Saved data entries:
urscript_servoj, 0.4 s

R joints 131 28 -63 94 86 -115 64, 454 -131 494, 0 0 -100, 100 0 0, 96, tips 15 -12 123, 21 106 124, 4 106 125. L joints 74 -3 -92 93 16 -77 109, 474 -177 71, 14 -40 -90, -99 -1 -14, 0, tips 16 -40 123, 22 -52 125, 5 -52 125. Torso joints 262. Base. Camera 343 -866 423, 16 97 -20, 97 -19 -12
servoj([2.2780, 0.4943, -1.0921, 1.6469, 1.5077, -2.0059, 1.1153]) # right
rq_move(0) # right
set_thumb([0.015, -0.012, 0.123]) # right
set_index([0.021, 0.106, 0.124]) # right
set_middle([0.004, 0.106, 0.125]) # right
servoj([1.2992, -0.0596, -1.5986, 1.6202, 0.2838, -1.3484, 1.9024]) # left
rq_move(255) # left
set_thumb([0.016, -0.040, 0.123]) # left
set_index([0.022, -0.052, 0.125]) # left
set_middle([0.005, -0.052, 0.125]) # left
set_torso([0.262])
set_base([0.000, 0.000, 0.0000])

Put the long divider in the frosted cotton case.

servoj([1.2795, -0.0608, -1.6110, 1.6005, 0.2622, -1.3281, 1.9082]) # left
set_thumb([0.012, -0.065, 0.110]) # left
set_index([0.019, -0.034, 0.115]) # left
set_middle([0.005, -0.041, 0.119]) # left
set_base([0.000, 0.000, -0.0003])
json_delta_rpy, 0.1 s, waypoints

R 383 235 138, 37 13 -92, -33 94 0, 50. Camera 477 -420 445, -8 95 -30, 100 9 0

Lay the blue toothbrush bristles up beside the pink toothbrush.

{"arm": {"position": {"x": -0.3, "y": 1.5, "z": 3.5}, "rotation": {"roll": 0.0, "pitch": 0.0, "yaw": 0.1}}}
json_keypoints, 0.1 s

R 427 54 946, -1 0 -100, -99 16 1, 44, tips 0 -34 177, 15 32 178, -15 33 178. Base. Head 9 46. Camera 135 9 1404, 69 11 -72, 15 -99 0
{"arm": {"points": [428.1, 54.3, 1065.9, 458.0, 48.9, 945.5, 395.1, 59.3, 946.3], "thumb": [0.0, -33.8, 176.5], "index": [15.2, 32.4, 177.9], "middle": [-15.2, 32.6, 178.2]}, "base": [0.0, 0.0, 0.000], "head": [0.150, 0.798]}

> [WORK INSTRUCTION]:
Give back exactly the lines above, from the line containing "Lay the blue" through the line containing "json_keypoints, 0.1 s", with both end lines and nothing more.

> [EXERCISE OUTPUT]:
Lay the blue toothbrush bristles up beside the pink toothbrush.

{"arm": {"position": {"x": -0.3, "y": 1.5, "z": 3.5}, "rotation": {"roll": 0.0, "pitch": 0.0, "yaw": 0.1}}}
json_keypoints, 0.1 s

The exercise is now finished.